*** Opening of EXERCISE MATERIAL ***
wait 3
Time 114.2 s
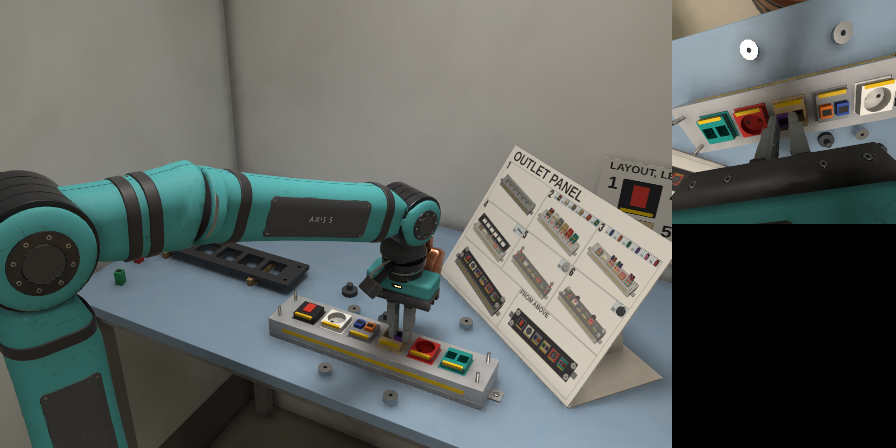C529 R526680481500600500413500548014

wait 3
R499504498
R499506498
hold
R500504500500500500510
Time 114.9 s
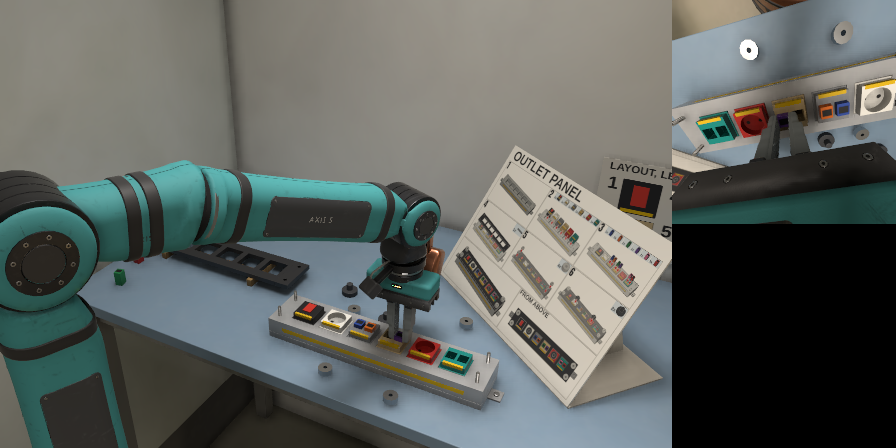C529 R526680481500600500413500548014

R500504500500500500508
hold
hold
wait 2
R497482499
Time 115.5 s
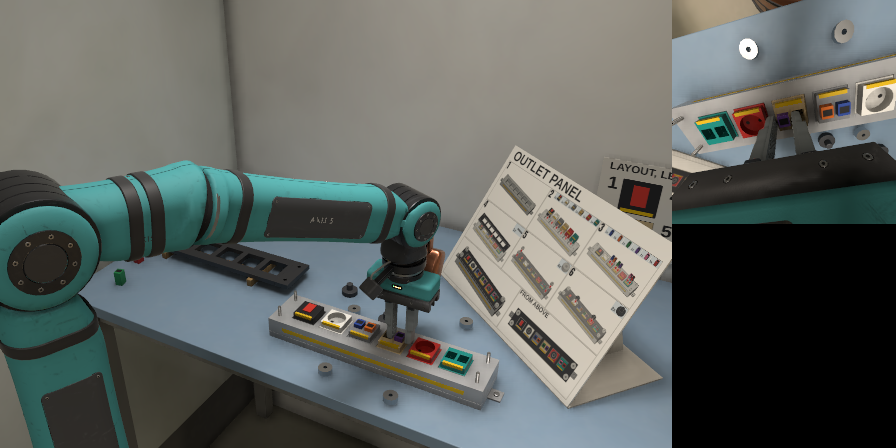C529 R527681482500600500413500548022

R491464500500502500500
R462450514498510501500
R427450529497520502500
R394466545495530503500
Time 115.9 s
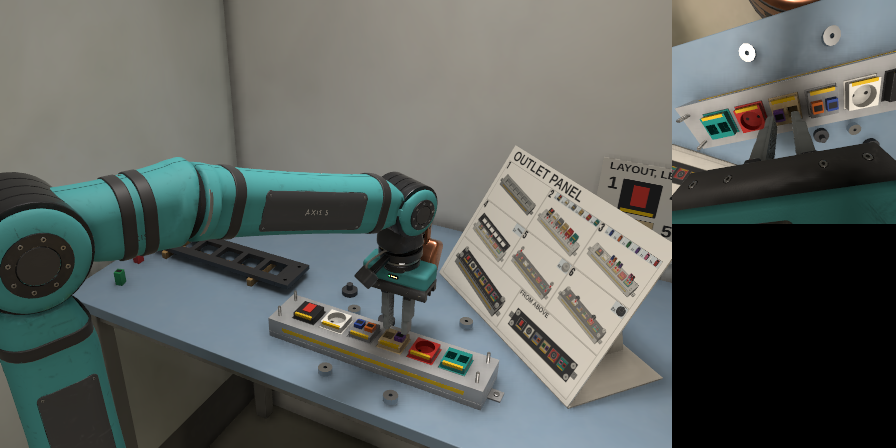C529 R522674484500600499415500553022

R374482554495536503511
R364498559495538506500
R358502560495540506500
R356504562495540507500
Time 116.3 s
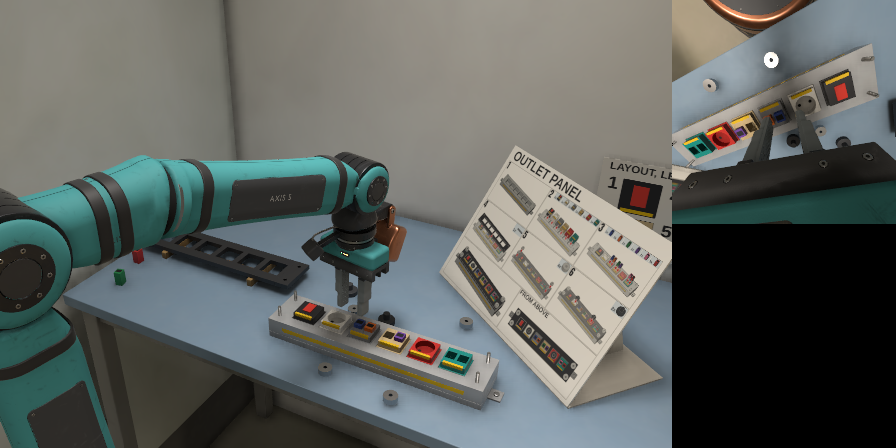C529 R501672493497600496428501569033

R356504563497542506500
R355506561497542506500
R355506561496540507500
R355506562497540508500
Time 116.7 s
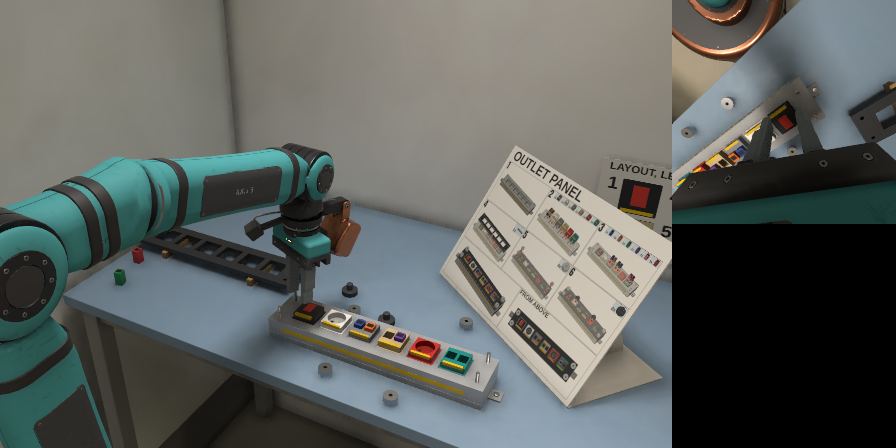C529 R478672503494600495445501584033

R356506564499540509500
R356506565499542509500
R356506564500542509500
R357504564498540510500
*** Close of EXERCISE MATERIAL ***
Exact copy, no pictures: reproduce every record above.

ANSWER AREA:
wait 3
Time 114.2 s
C529 R526680481500600500413500548014

wait 3
R499504498
R499506498
hold
R500504500500500500510
Time 114.9 s
C529 R526680481500600500413500548014

R500504500500500500508
hold
hold
wait 2
R497482499
Time 115.5 s
C529 R527681482500600500413500548022

R491464500500502500500
R462450514498510501500
R427450529497520502500
R394466545495530503500
Time 115.9 s
C529 R522674484500600499415500553022

R374482554495536503511
R364498559495538506500
R358502560495540506500
R356504562495540507500
Time 116.3 s
C529 R501672493497600496428501569033

R356504563497542506500
R355506561497542506500
R355506561496540507500
R355506562497540508500
Time 116.7 s
C529 R478672503494600495445501584033

R356506564499540509500
R356506565499542509500
R356506564500542509500
R357504564498540510500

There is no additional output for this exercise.